En ce qui concerne le GPS, on n’a jamais dit, comme vous le dites et comme Moulié le dit, que c’était une unité très opérationnelle. La preuve, c’est que le GIGN allait régulièrement en Corse pour les opérations pointues où il y avait risque de mort d’homme. Le GPS n’intervenait que pour des arrestations au cours desquelles il ne risquait pas d’y avoir ouverture du feu ; celles qui risquaient d’être un peu difficiles, mais dans lesquelles on n’avait pas évalué l’usage des armes. Lorsqu’il y avait évaluation d’un usage des armes, c’était le GIGN qui intervenait. En fait, le GPS réunissait trois capacités au sein d’une unité, qui travaillaient chacune séparément. Le groupe de protection du lieutenant Pessé, par exemple, n’a rien à voir avec cette affaire. Pessé se retrouve là, tout simplement parce qu’il a eu la conviction, à travers ce que lui disait Mazères, que ce dernier avait le feu vert du préfet. Ils se sont dits : " Il y a un feu vert, le chef nous donne l’ordre, on y va ". Ils ont eu tort, évidemment.

Pessé y va. Dumont et Tavernier qui n’ont rien à voir, puisqu’ils appartiennent à l’intervention et non au renseignement alors que théoriquement, il s’agissait d’une mission du renseignement, y vont. Le dernier, c’est Moulié ; il a participé à cette action parce qu’il est ancien du GIGN, parce qu’il avait une certaine aura par rapport à Ambrosse, qui est un jeune capitaine. J’estime que Moulié n’a pas été très courageux parce qu’effectivement, il avait certainement des relais pour pouvoir s’exprimer contre l’opération, ce que Cavallier aurait aussi bien pu faire. L’enquête établira les responsabilités de chacun dans le cadre des règles de la gendarmerie.

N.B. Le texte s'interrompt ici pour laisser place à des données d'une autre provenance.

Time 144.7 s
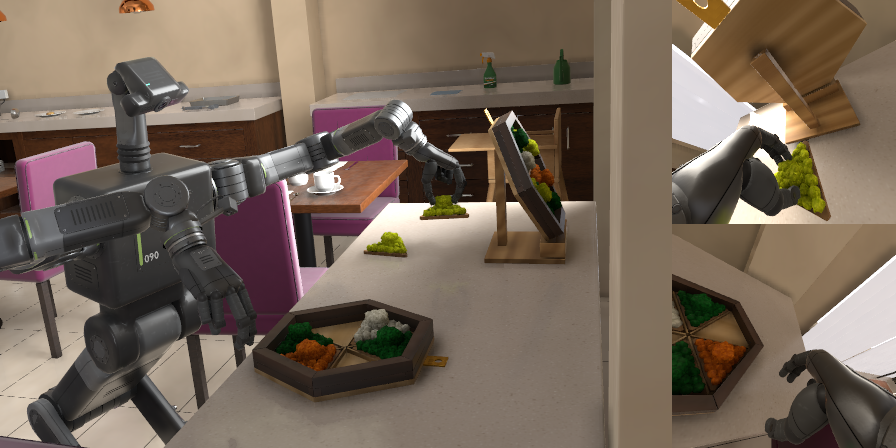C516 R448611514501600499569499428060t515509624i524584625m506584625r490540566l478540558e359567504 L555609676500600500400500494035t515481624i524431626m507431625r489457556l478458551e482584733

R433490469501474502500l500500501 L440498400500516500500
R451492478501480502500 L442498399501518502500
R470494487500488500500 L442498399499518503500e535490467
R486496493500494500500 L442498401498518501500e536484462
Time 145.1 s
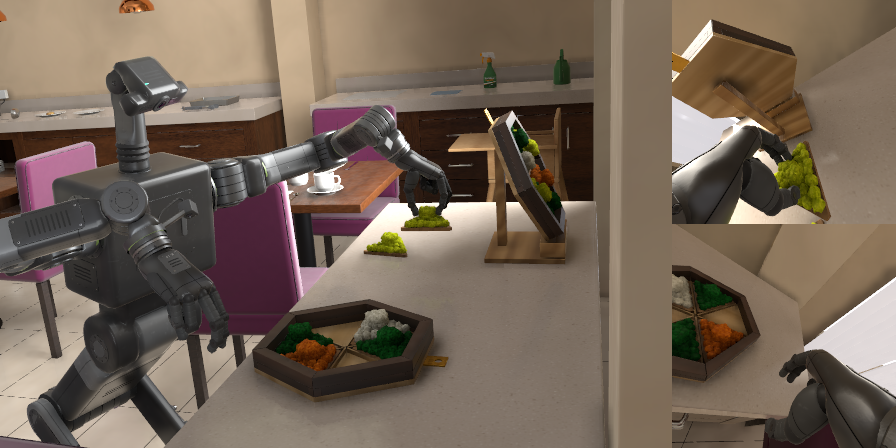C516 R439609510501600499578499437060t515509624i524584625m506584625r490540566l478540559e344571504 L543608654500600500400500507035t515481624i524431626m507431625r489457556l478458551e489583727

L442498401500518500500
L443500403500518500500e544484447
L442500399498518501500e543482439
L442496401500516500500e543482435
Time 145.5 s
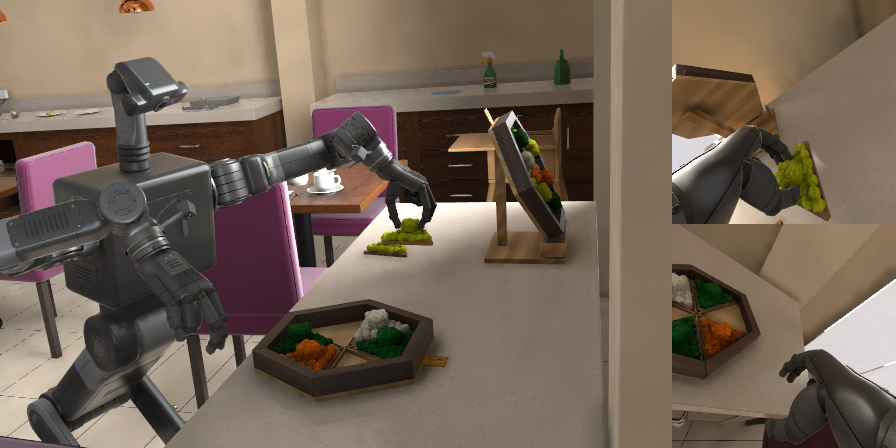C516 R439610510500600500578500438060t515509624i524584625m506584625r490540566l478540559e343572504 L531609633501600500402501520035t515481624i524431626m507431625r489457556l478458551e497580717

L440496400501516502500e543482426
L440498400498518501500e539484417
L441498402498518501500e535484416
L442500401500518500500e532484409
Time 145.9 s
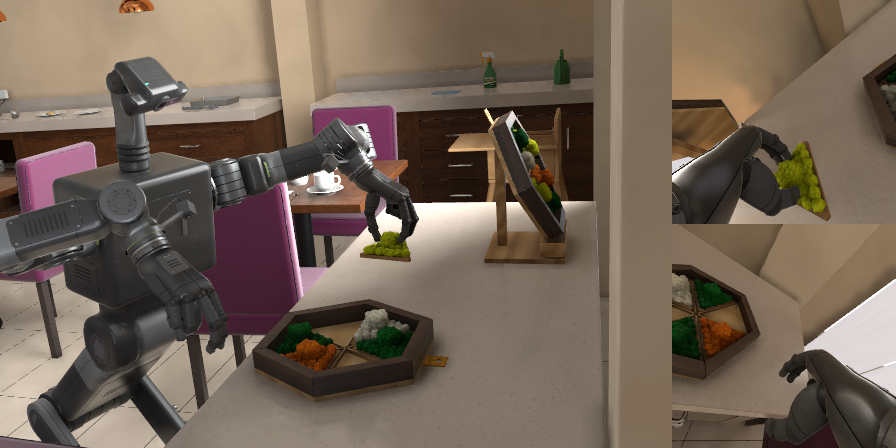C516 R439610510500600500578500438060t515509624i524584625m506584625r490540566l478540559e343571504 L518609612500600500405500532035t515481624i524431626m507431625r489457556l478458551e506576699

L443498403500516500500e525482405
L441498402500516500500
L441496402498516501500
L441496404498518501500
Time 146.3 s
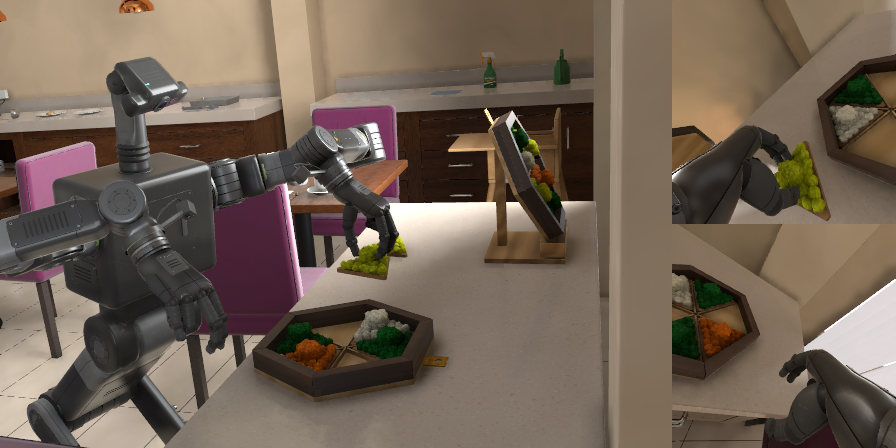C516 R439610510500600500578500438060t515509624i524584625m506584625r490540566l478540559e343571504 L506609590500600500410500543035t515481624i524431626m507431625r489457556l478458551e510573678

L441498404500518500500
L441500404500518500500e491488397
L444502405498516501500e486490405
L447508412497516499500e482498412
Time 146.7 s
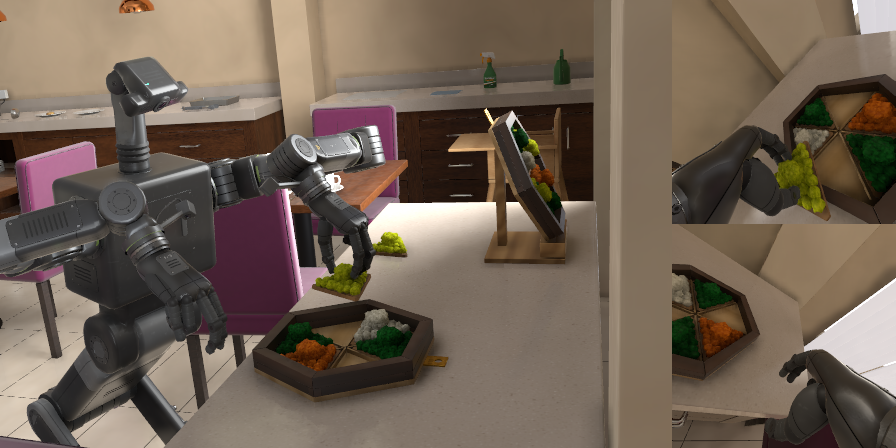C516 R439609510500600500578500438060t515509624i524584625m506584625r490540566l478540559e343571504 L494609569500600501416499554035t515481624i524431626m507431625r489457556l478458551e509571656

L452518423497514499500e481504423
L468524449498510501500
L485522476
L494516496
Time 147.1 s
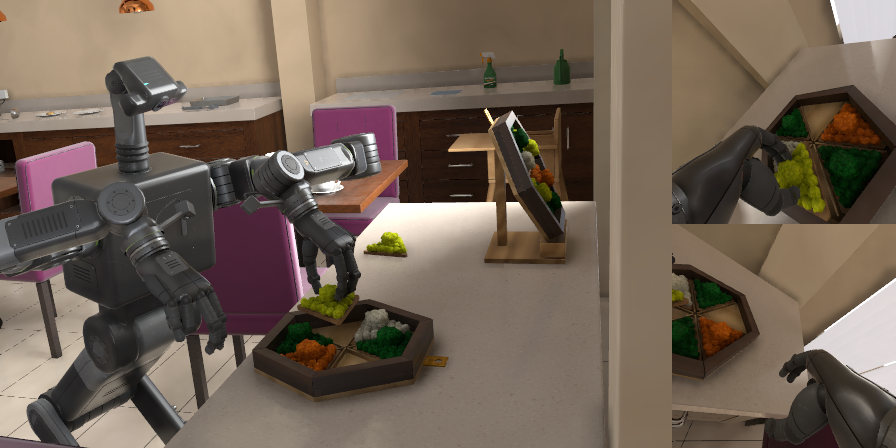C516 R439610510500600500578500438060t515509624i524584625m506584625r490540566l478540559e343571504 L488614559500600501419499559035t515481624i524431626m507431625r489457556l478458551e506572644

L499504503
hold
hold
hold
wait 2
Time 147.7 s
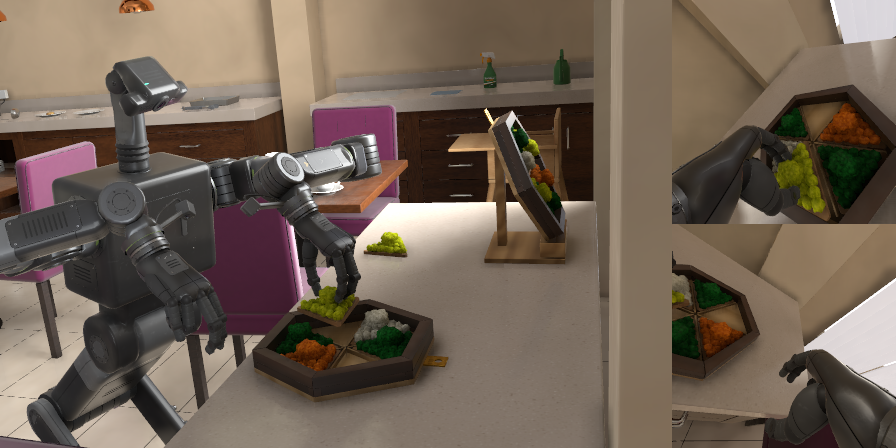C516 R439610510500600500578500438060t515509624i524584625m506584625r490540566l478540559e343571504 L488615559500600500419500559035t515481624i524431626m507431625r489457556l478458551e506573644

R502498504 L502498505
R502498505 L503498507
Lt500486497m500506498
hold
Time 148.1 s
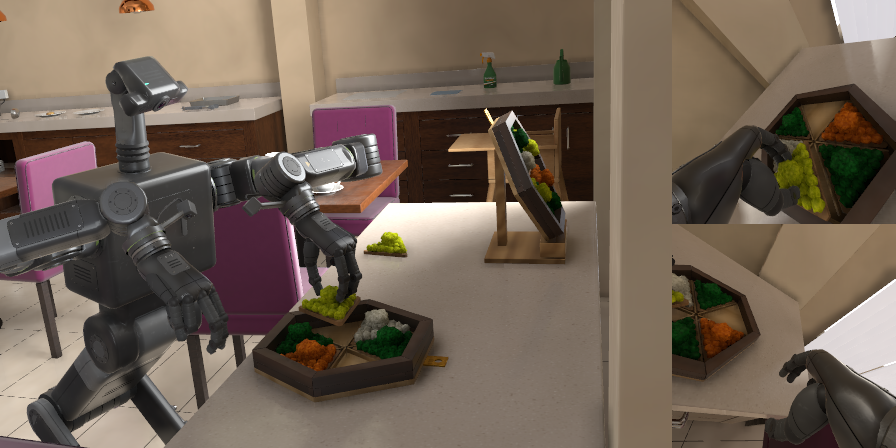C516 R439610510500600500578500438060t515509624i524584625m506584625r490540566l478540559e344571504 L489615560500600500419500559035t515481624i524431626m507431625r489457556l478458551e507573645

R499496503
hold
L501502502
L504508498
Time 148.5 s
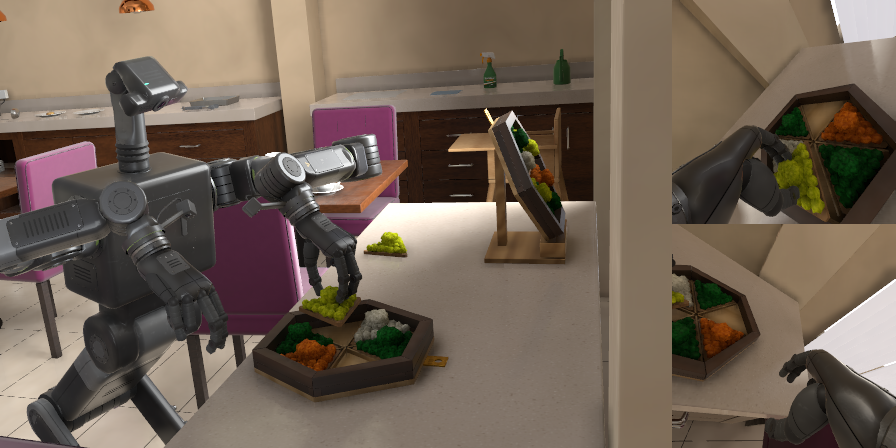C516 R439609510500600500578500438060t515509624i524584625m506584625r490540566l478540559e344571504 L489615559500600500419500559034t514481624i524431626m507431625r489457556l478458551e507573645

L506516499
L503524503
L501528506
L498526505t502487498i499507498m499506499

M. le Président : Dans le règlement de la gendarmerie, l’ordre manifestement illégal est évoqué.

Général de brigade Maurice LALLEMENT : Tout à fait, c’est prévu par le règlement de discipline générale des armées.

M. le Président : Aucune information sur cette succession d’obéissances à un ordre, à l’évidence contraire à tous les principes de droit, n’est, à aucun moment, remontée à la direction générale ?

Général de brigade Maurice LALLEMENT : A aucun moment. Rien ne permettait de l’imaginer alors que dans plusieurs cas Mazères a demandé telle ou telle intervention et on lui répondait en lui indiquant les limites de l’action du GIGN. " En Corse, la légalité, toute la légalité, rien que la légalité " lui avais-je dit, parce que s’il est un endroit où il ne faut pas transiger, c’est bien celui-là.

M. Robert PANDRAUD : Etes-vous au courant d’un différend d’ordre privé entre le colonel Cavallier et le préfet Bonnet, bruit qui a assourdi Paris et les milieux politico-administratifs ?

Général de brigade Maurice LALLEMENT : Je connais le bruit. Je sais que Cavallier en est profondément choqué, ainsi que Mme Cavallier, et qu’il a déposé plainte contre un certain nombre d’organismes de presse qui ont fait paraître des informations à ce sujet.

M. Robert PANDRAUD : Si j’ai bien compris, l’escadron d’Ajaccio a été supprimé au moment de la création de ce groupe. Financièrement cela s’est-il traduit par un gain ou par une perte ? Avez-vous fait cela pour des raisons d’emploi ou des raisons budgétaires ? C’est bien dans les attributions de la direction générale ?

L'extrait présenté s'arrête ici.